Group by a column and ignore whitespace and special characters?-CodePudding

I am trying to find records in my database (SQL Server) that have values in common. I am grouping them and counting them as below:

select count(ItemNum) as RecordCount, Vendor, PartNumber 
from Products
where (RecordCount > 2)
group by Vendor, PartNumber
order by RecordCount desc, Vendor, PartNumber

I want the result table to have all existing combinations of Vendor and PartNumber and look like RecordCount, Vendor, PartNumber

This works great, but sometimes there are minor differences in the values and I want to group them together despite those differences. Specifically I want to ignore whitespace and non-alphanumeric characters.

For example, PartNumber = "p120" should match with "p1_20" and "p1 20".

How can I do this?

CodePudding user response：

Try to use string functions to remove whitespaces. Here is list below:

LTRIM RTRIM REPLACE

These functions will remove / replace extra chars. For example:

-- PartNumber = " 120_1 "
SELECT REPLACE(LTRIM(RTRIM(PartNumber)), '_', '') FROM Products
-- PartNumber = "1201"

I created a table with test data:

INSERT INTO Products (ItemNum, Vendor, PartNumber) VALUES (25, 'VendorName', '1025');
INSERT INTO Products (ItemNum, Vendor, PartNumber) VALUES (14, 'VendorName', '1_ 025');
INSERT INTO Products (ItemNum, Vendor, PartNumber) VALUES (25, 'VendorName', '102 5');
INSERT INTO Products (ItemNum, Vendor, PartNumber) VALUES (25, 'VendorName', '102_5');
INSERT INTO Products (ItemNum, Vendor, PartNumber) VALUES (25, 'VendorName', ' 1025 ');
INSERT INTO Products (ItemNum, Vendor, PartNumber) VALUES (25, 'VendorName', '102 5');
INSERT INTO Products (ItemNum, Vendor, PartNumber) VALUES (223, 'OtherVendorName', '    9_02');
INSERT INTO Products (ItemNum, Vendor, PartNumber) VALUES (102, 'OtherVendorName', '902');
INSERT INTO Products (ItemNum, Vendor, PartNumber) VALUES (255, 'OtherVendorName', '  902 ');
INSERT INTO Products (ItemNum, Vendor, PartNumber) VALUES (31, 'OtherVendorName', '902_');
INSERT INTO Products (ItemNum, Vendor, PartNumber) VALUES (33, 'OtherVendorName', '9 02');
INSERT INTO Products (ItemNum, Vendor, PartNumber) VALUES (55, 'OtherVendorName', '  902  ');

Complete query with data from the previous code block.

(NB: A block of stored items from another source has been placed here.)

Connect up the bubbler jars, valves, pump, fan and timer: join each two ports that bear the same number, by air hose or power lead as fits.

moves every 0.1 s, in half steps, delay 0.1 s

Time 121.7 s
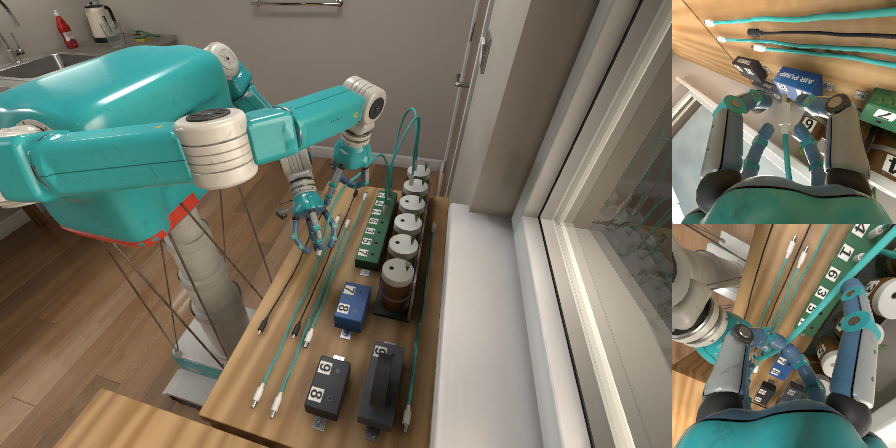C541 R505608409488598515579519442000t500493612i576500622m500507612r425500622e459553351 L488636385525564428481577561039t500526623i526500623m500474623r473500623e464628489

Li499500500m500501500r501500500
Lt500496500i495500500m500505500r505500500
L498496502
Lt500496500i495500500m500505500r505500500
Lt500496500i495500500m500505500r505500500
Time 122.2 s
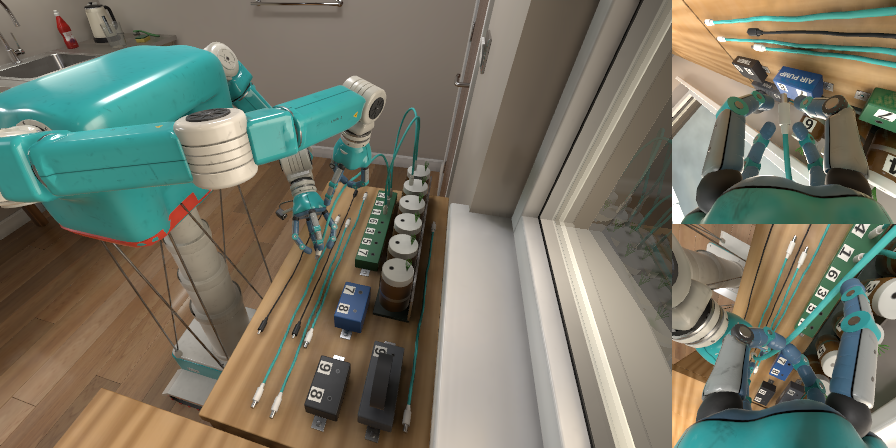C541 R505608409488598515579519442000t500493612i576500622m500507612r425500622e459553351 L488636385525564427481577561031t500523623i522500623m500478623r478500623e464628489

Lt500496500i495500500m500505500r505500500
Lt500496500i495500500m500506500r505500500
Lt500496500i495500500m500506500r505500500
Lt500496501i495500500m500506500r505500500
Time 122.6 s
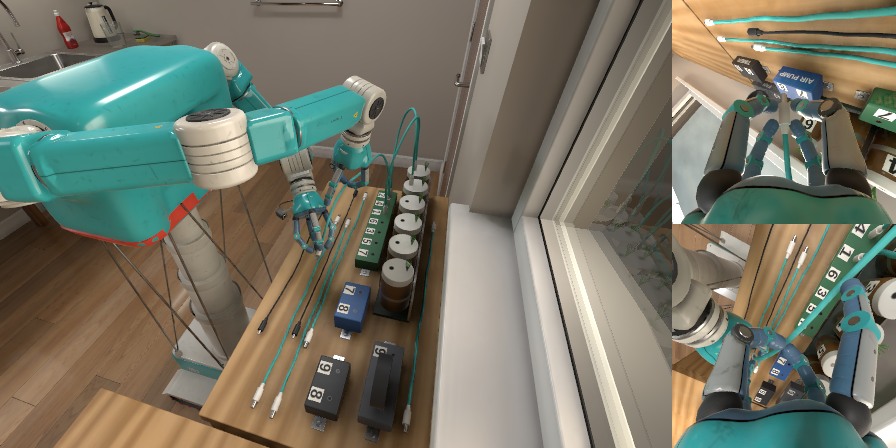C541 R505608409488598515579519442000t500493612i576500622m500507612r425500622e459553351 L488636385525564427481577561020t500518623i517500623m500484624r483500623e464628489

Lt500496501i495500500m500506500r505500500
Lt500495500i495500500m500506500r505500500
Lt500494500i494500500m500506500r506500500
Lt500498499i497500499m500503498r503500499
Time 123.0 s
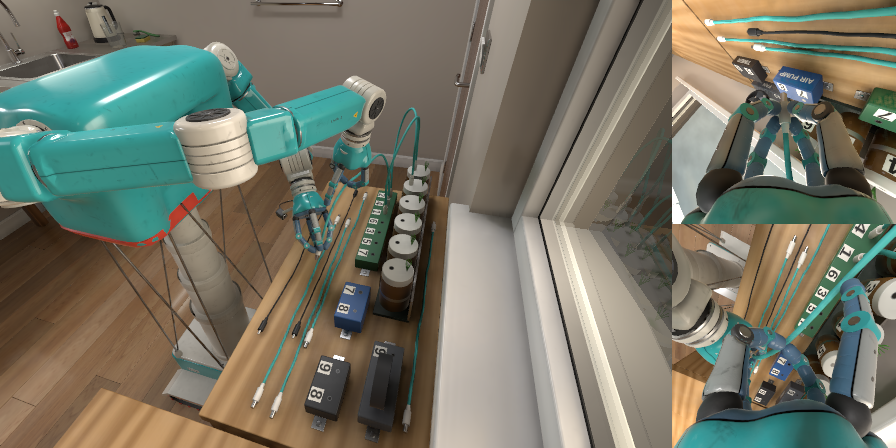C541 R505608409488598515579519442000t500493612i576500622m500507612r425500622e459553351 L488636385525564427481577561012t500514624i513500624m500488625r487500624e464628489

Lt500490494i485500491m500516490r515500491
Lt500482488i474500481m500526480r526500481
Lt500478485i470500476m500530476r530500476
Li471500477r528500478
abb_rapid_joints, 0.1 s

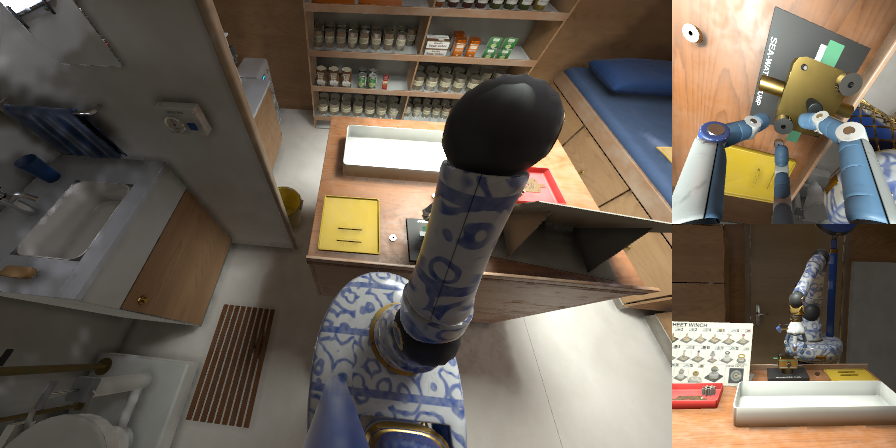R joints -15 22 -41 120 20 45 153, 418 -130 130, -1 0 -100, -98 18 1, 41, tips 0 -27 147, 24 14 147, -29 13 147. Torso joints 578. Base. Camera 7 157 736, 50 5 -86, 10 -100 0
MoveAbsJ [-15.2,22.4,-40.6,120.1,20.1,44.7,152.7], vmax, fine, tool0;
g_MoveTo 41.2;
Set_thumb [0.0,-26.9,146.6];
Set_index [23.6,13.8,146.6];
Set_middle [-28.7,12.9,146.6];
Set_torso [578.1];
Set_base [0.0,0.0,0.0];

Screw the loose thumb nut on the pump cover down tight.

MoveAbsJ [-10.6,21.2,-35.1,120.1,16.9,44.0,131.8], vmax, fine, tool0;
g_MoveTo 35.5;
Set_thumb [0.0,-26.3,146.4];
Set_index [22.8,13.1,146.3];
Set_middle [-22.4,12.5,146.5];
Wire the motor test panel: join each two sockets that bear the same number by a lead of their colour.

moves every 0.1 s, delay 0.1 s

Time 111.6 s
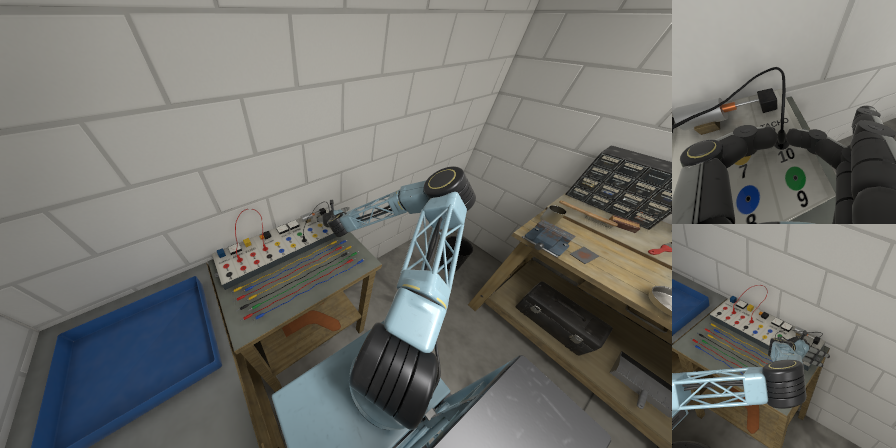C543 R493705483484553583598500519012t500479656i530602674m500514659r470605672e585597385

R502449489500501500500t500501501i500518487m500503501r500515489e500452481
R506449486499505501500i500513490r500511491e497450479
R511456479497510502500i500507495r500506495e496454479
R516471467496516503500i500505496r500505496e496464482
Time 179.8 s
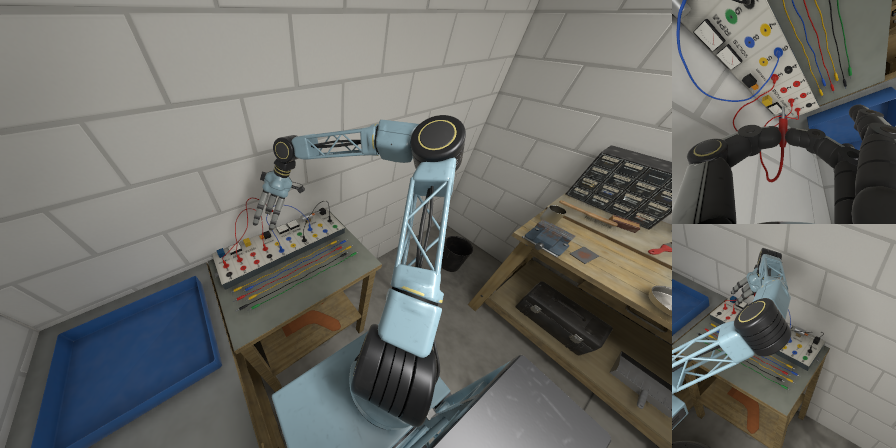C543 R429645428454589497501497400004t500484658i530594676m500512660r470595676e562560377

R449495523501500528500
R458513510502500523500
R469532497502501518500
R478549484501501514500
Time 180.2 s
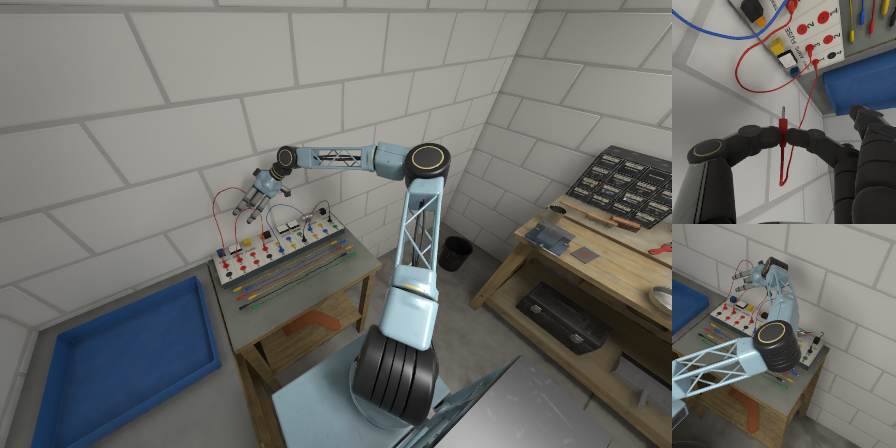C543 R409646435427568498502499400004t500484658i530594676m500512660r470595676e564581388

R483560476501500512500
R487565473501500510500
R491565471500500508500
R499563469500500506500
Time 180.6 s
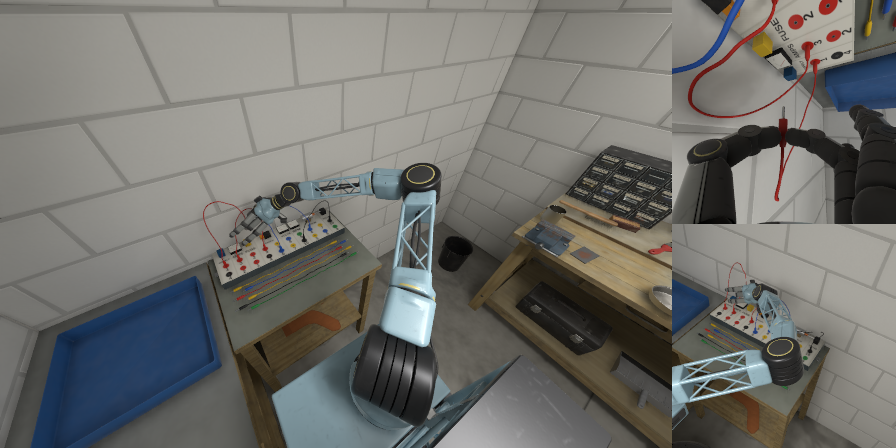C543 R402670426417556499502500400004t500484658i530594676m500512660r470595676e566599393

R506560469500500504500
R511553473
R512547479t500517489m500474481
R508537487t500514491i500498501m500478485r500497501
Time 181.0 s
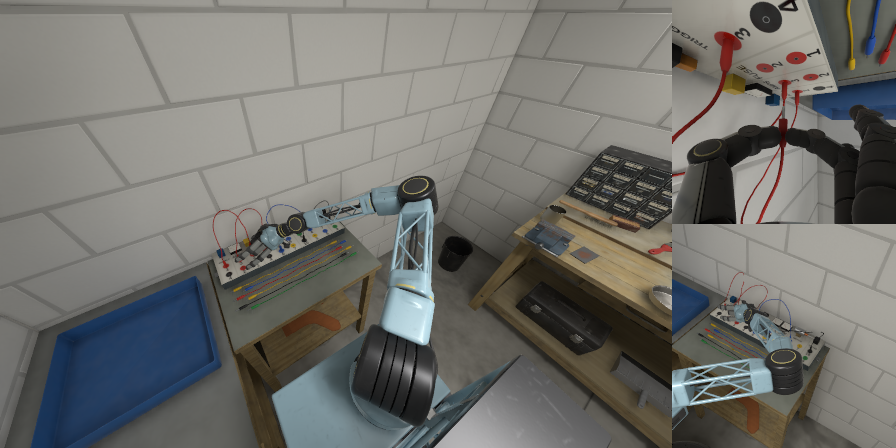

SELECT COUNT(ItemNum) AS RecordCount, Vendor, REPLACE(REPLACE(LTRIM(RTRIM(PartNumber)), '_', ''), ' ', '') AS PartNumber
FROM Products
GROUP BY Vendor, REPLACE(REPLACE(LTRIM(RTRIM(PartNumber)), '_', ''), ' ', '')
HAVING COUNT(ItemNum) > 2
ORDER BY COUNT(ItemNum) DESC, 2, 3

Returns

RecordCount	Vendor	PartNumber
6	OtherVendorName	902
6	VendorName	1025

CodePudding user response：

Assuming you are evaluating only numbers in those part numbers and letters are ignored...

SELECT COUNT(p2.PartNumber) RecordCount, p1.Vendor, p1.PartNumber 
FROM Products p1
LEFT JOIN Products p2 ON LEFT(SUBSTRING(p1.PartNumber, PATINDEX('%[0-9]%', p1.PartNumber), 4000),PATINDEX('%[^0-9]%', SUBSTRING(p1.PartNumber, PATINDEX('%[0-9]%', p1.PartNumber), 4000)))
= LEFT(SUBSTRING(p1.PartNumber, PATINDEX('%[0-9]%', p2.PartNumber), 4000),PATINDEX('%[^0-9]%', SUBSTRING(p2.PartNumber, PATINDEX('%[0-9]%', p2.PartNumber), 4000)))
GROUP BY p1.Vendor, p1.PartNumber,
HAVING COUNT(p2.PartNumber) > 2
ORDER BY COUNT(p2.PartNumber) DESC, Vendor, PartNumber

I just set the substring with a max for nvarchar since I don't know your data types.